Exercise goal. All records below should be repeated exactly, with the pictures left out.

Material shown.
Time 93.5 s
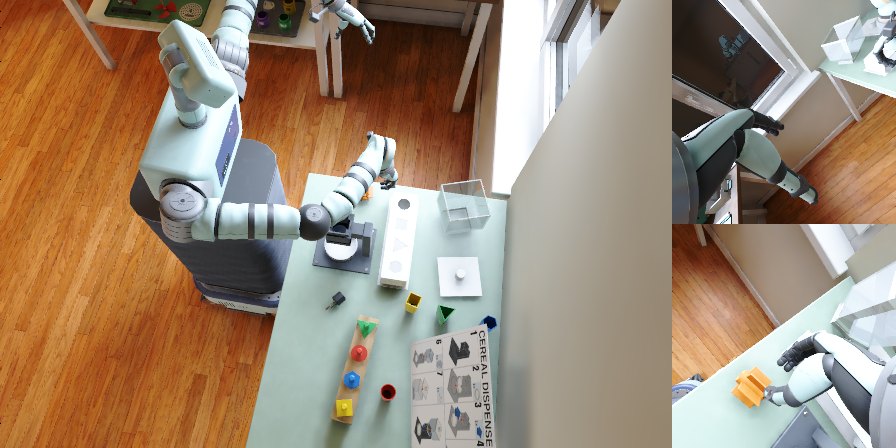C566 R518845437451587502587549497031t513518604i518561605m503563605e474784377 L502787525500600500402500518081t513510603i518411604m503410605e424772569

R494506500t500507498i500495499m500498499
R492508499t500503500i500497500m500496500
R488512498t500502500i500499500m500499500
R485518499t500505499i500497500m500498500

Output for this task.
Time 93.5 s
C566 R518845437451587502587549497031t513518604i518561605m503563605e474784377 L502787525500600500402500518081t513510603i518411604m503410605e424772569

R494506500t500507498i500495499m500498499
R492508499t500503500i500497500m500496500
R488512498t500502500i500499500m500499500
R485518499t500505499i500497500m500498500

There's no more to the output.